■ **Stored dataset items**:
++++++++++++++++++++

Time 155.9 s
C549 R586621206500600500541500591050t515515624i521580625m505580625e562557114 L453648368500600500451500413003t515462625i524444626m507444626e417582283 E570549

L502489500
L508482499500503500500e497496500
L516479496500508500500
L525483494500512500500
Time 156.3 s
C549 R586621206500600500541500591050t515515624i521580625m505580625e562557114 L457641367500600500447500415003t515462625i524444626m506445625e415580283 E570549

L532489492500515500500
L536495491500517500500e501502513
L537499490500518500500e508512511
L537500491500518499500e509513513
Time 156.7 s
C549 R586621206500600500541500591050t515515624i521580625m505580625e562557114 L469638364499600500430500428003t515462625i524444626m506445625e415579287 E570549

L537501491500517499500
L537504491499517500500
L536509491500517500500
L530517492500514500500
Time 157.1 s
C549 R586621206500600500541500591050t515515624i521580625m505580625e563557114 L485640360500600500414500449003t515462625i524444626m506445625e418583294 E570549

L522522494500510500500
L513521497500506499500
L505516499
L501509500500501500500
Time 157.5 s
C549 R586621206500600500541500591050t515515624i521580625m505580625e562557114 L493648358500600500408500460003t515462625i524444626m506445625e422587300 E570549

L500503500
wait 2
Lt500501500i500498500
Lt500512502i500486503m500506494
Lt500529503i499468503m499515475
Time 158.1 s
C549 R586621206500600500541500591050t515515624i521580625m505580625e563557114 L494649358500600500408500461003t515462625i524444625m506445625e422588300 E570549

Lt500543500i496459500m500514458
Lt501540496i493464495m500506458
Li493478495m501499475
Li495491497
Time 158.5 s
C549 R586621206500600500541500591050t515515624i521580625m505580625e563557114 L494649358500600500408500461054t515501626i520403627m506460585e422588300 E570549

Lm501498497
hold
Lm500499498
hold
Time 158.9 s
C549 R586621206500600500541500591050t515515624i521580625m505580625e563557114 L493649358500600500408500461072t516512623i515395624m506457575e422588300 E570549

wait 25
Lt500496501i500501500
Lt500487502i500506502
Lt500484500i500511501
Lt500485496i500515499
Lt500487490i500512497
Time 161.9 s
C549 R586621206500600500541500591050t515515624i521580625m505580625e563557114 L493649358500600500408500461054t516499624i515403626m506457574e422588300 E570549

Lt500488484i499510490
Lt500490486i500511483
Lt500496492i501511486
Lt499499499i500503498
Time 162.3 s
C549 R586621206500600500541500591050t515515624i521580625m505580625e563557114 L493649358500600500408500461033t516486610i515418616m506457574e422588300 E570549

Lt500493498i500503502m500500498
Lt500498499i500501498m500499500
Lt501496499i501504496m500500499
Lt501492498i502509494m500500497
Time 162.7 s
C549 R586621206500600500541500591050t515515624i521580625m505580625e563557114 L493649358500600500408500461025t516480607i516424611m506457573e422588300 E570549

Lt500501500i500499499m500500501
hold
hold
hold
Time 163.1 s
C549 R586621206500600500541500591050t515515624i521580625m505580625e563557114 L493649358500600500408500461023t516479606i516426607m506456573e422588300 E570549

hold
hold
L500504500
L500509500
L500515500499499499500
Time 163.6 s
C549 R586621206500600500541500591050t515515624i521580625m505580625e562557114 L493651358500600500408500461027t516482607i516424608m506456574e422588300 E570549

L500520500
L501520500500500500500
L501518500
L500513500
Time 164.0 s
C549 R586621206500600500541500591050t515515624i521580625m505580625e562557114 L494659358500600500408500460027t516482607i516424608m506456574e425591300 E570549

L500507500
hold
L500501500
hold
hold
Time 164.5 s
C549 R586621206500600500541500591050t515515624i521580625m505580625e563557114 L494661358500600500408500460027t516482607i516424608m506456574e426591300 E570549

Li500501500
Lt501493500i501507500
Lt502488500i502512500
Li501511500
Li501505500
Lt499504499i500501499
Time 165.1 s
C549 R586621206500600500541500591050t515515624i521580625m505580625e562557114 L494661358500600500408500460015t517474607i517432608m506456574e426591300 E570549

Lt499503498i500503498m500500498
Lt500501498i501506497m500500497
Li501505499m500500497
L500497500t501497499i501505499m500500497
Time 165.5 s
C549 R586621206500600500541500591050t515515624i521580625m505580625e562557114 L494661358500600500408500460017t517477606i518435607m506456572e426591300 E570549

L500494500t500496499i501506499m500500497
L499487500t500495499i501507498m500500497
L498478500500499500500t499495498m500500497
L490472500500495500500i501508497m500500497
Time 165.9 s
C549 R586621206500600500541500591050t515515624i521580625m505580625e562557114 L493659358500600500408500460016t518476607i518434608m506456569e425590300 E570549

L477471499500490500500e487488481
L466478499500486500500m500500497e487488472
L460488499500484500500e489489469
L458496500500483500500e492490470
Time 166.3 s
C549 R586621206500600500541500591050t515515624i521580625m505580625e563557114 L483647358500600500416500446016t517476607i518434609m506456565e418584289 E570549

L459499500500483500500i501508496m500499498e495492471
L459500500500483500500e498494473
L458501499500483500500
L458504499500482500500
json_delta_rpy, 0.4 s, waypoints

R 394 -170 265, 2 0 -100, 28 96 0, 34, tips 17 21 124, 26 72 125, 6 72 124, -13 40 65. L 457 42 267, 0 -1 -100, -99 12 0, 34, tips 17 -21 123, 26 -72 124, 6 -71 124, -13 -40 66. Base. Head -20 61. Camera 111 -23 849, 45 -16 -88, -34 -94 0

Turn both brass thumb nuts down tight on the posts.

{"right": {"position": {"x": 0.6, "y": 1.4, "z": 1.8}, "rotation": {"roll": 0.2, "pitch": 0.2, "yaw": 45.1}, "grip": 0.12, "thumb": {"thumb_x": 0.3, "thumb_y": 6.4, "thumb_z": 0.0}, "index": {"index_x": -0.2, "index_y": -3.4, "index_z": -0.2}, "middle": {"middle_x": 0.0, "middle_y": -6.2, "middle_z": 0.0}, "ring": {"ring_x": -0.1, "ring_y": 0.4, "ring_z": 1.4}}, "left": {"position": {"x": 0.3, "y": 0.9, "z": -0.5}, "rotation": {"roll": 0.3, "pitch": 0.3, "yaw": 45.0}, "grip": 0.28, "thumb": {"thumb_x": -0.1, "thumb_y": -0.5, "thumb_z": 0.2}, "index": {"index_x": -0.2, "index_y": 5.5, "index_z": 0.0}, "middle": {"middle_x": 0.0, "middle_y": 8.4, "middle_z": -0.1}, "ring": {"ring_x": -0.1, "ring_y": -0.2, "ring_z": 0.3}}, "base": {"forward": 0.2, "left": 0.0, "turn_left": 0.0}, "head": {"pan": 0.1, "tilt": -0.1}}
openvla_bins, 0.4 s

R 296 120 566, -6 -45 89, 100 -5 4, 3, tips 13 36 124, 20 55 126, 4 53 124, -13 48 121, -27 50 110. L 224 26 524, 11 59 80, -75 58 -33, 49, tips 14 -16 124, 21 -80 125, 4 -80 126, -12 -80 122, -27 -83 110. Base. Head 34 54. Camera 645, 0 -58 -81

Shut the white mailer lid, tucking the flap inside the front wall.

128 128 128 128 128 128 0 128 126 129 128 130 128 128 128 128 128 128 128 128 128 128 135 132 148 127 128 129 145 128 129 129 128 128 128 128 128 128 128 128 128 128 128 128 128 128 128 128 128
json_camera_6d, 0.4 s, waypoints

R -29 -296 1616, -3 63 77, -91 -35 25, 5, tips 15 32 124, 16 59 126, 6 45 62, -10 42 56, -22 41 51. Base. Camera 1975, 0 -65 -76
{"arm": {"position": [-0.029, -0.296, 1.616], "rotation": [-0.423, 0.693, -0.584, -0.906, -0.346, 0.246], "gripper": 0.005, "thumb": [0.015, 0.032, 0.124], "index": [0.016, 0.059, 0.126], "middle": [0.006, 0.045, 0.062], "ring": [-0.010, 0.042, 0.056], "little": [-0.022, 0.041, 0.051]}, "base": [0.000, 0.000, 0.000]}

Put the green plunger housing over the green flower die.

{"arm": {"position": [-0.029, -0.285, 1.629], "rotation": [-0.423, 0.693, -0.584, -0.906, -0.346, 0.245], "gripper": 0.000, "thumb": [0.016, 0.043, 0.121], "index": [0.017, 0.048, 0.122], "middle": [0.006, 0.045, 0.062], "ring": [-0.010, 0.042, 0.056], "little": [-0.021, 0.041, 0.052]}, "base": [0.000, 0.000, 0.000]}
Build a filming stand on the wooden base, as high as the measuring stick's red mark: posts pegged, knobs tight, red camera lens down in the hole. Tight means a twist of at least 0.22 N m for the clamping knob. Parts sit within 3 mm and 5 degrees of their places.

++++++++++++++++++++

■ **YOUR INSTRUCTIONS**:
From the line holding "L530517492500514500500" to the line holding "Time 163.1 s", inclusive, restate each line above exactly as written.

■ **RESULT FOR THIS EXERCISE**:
L530517492500514500500
Time 157.1 s
C549 R586621206500600500541500591050t515515624i521580625m505580625e563557114 L485640360500600500414500449003t515462625i524444626m506445625e418583294 E570549

L522522494500510500500
L513521497500506499500
L505516499
L501509500500501500500
Time 157.5 s
C549 R586621206500600500541500591050t515515624i521580625m505580625e562557114 L493648358500600500408500460003t515462625i524444626m506445625e422587300 E570549

L500503500
wait 2
Lt500501500i500498500
Lt500512502i500486503m500506494
Lt500529503i499468503m499515475
Time 158.1 s
C549 R586621206500600500541500591050t515515624i521580625m505580625e563557114 L494649358500600500408500461003t515462625i524444625m506445625e422588300 E570549

Lt500543500i496459500m500514458
Lt501540496i493464495m500506458
Li493478495m501499475
Li495491497
Time 158.5 s
C549 R586621206500600500541500591050t515515624i521580625m505580625e563557114 L494649358500600500408500461054t515501626i520403627m506460585e422588300 E570549

Lm501498497
hold
Lm500499498
hold
Time 158.9 s
C549 R586621206500600500541500591050t515515624i521580625m505580625e563557114 L493649358500600500408500461072t516512623i515395624m506457575e422588300 E570549

wait 25
Lt500496501i500501500
Lt500487502i500506502
Lt500484500i500511501
Lt500485496i500515499
Lt500487490i500512497
Time 161.9 s
C549 R586621206500600500541500591050t515515624i521580625m505580625e563557114 L493649358500600500408500461054t516499624i515403626m506457574e422588300 E570549

Lt500488484i499510490
Lt500490486i500511483
Lt500496492i501511486
Lt499499499i500503498
Time 162.3 s
C549 R586621206500600500541500591050t515515624i521580625m505580625e563557114 L493649358500600500408500461033t516486610i515418616m506457574e422588300 E570549

Lt500493498i500503502m500500498
Lt500498499i500501498m500499500
Lt501496499i501504496m500500499
Lt501492498i502509494m500500497
Time 162.7 s
C549 R586621206500600500541500591050t515515624i521580625m505580625e563557114 L493649358500600500408500461025t516480607i516424611m506457573e422588300 E570549

Lt500501500i500499499m500500501
hold
hold
hold
Time 163.1 s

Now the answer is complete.